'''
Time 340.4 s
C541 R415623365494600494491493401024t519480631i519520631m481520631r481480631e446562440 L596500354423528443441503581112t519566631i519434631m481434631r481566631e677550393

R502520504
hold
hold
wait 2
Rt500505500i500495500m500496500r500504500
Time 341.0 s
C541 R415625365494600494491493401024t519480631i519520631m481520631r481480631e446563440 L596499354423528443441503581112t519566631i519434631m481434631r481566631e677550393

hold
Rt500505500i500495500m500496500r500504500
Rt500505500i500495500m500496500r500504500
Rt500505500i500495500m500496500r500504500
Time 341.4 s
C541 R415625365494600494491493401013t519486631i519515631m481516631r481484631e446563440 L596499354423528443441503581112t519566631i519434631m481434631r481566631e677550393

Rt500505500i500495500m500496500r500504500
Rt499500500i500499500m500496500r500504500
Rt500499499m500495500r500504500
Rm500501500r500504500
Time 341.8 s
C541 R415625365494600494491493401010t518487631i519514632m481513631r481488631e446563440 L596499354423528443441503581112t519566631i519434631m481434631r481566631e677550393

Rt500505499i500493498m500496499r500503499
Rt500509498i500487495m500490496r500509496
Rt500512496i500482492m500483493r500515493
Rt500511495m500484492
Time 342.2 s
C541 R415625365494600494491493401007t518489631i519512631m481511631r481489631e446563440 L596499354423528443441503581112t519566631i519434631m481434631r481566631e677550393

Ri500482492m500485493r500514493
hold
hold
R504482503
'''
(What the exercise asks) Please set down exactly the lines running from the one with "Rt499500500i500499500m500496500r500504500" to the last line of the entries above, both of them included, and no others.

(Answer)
Rt499500500i500499500m500496500r500504500
Rt500499499m500495500r500504500
Rm500501500r500504500
Time 341.8 s
C541 R415625365494600494491493401010t518487631i519514632m481513631r481488631e446563440 L596499354423528443441503581112t519566631i519434631m481434631r481566631e677550393

Rt500505499i500493498m500496499r500503499
Rt500509498i500487495m500490496r500509496
Rt500512496i500482492m500483493r500515493
Rt500511495m500484492
Time 342.2 s
C541 R415625365494600494491493401007t518489631i519512631m481511631r481489631e446563440 L596499354423528443441503581112t519566631i519434631m481434631r481566631e677550393

Ri500482492m500485493r500514493
hold
hold
R504482503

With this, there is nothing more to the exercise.